Is there a way to identify from the outbound condition whether outbound has previously executed? If not, then I think running once it's better for now than running outbound blindly with any arbitrary edit of the doc.
This means we can't run outbound if a patient's phone number is edited, to verify it again. Running once it's better than duplicates, and I don't know of any project using this phone verification example, but worth nothing if that becomes a requirement in the future.
Is there a way to identify from the outbound condition whether outbound has previously executed?
Is "the outbound condition" referring to the relevant_to
function? If so, then no, because that function only has access to the doc, and the outbound execution log is against the doc's info doc.
Having said that, even if you did have access to it this wouldn't solve for:
This means we can't run outbound if a patient's phone number is edited, to verify it again.
Because knowing it has or hasn't run before doesn't let you know if you've already sent it for that particular phone number.

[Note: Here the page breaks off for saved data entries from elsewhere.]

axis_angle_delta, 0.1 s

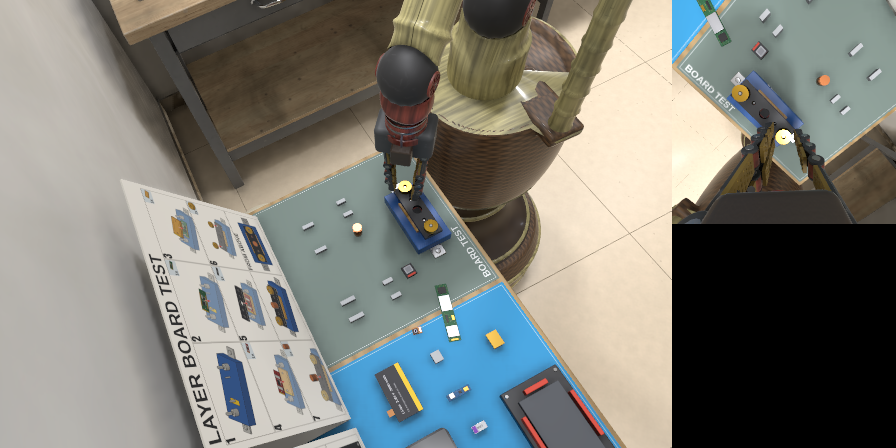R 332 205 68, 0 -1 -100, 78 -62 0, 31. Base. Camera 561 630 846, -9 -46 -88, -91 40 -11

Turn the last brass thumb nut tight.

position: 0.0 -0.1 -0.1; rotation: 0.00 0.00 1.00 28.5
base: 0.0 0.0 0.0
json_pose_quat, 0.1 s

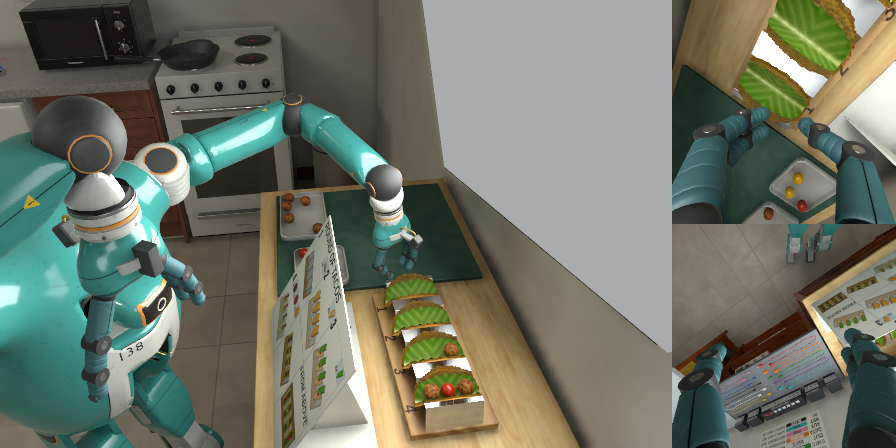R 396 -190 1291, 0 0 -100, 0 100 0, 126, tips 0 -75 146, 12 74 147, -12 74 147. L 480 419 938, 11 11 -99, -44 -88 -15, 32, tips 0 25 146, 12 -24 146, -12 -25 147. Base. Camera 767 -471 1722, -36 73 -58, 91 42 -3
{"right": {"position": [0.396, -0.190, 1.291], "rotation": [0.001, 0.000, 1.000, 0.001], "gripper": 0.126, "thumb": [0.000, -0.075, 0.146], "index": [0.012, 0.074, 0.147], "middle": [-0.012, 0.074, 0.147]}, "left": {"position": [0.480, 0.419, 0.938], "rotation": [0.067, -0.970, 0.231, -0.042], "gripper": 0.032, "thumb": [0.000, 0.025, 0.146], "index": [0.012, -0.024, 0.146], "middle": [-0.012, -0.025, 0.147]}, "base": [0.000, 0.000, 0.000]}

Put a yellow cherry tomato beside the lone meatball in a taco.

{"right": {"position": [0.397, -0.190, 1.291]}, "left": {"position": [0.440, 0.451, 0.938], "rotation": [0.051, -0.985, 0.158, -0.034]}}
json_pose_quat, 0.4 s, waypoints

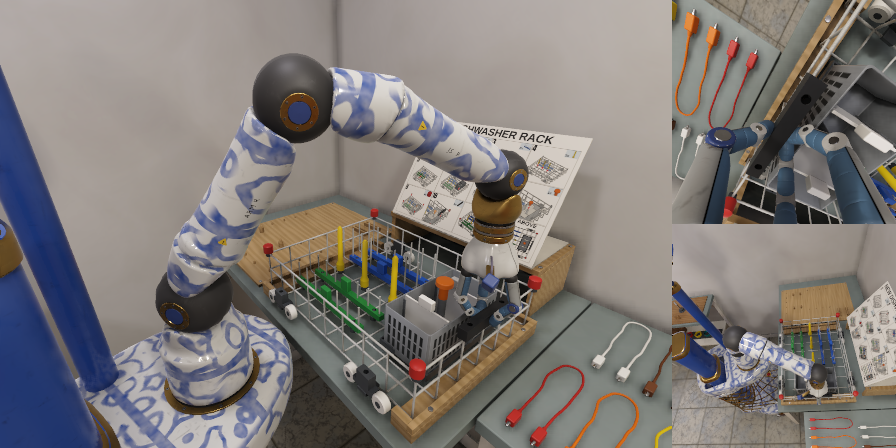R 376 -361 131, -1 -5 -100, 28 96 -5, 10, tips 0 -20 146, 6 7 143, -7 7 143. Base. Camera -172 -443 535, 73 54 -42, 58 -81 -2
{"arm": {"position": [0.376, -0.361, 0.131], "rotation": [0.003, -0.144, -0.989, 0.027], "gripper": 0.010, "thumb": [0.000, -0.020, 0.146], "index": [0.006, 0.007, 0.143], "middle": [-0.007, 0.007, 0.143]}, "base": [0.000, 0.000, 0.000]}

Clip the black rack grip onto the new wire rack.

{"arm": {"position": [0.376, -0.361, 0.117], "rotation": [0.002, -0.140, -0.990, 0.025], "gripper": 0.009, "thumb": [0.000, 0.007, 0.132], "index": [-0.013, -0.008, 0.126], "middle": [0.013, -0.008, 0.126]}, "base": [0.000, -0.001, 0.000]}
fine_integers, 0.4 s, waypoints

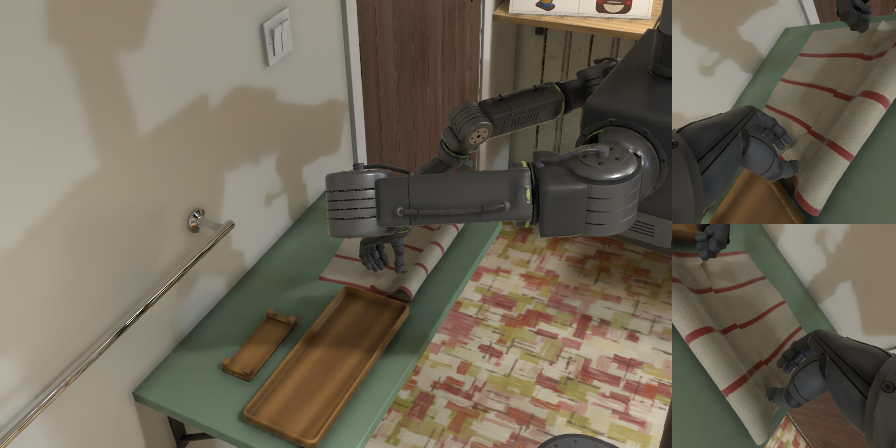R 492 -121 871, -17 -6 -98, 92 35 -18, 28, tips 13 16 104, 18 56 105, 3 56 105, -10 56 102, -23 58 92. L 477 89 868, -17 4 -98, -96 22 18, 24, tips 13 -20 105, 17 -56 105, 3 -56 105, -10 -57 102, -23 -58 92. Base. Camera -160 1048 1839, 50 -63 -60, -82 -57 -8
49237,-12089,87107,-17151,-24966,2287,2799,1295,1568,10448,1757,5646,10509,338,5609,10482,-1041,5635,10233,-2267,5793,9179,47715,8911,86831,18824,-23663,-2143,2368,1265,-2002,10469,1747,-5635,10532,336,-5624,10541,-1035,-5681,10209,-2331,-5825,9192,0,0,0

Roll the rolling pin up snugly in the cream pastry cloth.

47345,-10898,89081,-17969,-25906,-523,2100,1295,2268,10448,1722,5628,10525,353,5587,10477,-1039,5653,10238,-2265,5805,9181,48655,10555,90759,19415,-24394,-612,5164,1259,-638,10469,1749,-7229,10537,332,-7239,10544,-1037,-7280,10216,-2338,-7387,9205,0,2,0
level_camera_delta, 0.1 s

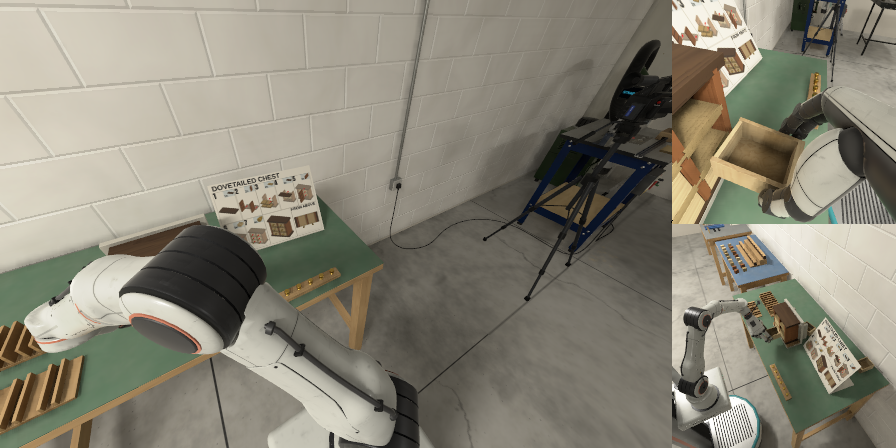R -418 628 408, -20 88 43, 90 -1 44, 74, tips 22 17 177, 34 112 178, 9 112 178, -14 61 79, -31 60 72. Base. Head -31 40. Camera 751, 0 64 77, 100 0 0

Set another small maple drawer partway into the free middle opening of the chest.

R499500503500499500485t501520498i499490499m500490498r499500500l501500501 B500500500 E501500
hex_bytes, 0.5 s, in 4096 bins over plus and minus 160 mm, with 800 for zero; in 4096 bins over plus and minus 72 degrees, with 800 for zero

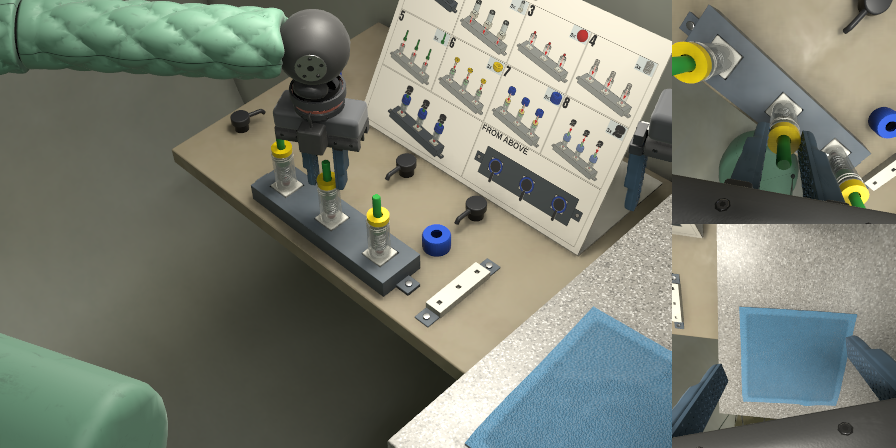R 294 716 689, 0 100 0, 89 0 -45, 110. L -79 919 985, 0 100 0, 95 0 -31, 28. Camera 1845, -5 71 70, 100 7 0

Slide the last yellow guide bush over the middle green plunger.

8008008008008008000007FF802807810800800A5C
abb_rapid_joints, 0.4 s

Solving for this kind of thing requires a more complicated solution that is outside of the scope of 3.9.0 (unless we realise that we need to support both, in which case we might need to do something more complicated!), and there are several options we'd need to consider to best support this.
Agreed, any more complex evaluation seems beyond the scope of this feature for 3.9.
@brad1905 back to AT! In addition to other AT notes:
Actually hold off on that: I'm not sure, pending a response from @derickl, that we can move forward with this plan
@SCdF
Just had a chat with @kitsao and we can work around the limitation of sending once.
Great - moving back to AT.
OK I've fixed the merge conflicts and the latest build should now be testable, cc. @brad1905
OK here are the complete AT instructions:
-info
doc in the same way that the tasks currently do when they successfully completeAT has passed for desktop browser and Android app and this is ready to be merged
What feature do you want to improve? Outbound push
Describe the improvement you'd like Sentinel currently schedules outbound push every five minutes. For some workflows, like messaging using RapidPro, it would be ideal if those pushes happened as soon as possible so that the creation of a report or contact could trigger a messaging workflow immediately for CHWs or patients.
Describe alternatives you've considered It is possible to manually reduce the schedule interval from 5 minutes to 2 minutes, but it is unclear what implications that has if a push doesn't complete before the schedule is run again. There could be scenarios when even 2 minutes is a long time to wait for the outbound push to complete, eg phone number verification.
Additional context Setting the interval to 1 minute caused errors and the outbound push didn't work. Also, having the push interval to be less than 2 minutes is possibly more important for testing and demo purposes than in real life. We don't have an actual use case or deployment needing it to be more immediate yet.